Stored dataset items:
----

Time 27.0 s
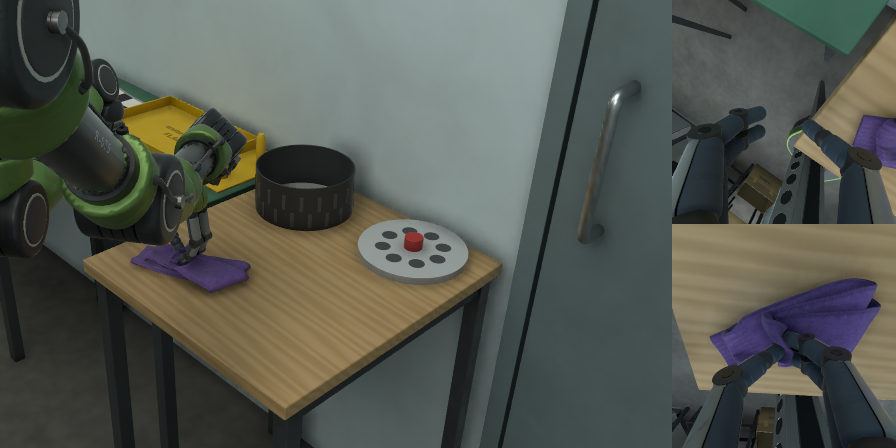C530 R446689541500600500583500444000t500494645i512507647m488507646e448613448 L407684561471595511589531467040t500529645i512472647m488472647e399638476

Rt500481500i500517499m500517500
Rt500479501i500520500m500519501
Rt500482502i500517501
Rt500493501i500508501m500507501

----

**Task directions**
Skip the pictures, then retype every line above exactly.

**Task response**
Time 27.0 s
C530 R446689541500600500583500444000t500494645i512507647m488507646e448613448 L407684561471595511589531467040t500529645i512472647m488472647e399638476

Rt500481500i500517499m500517500
Rt500479501i500520500m500519501
Rt500482502i500517501
Rt500493501i500508501m500507501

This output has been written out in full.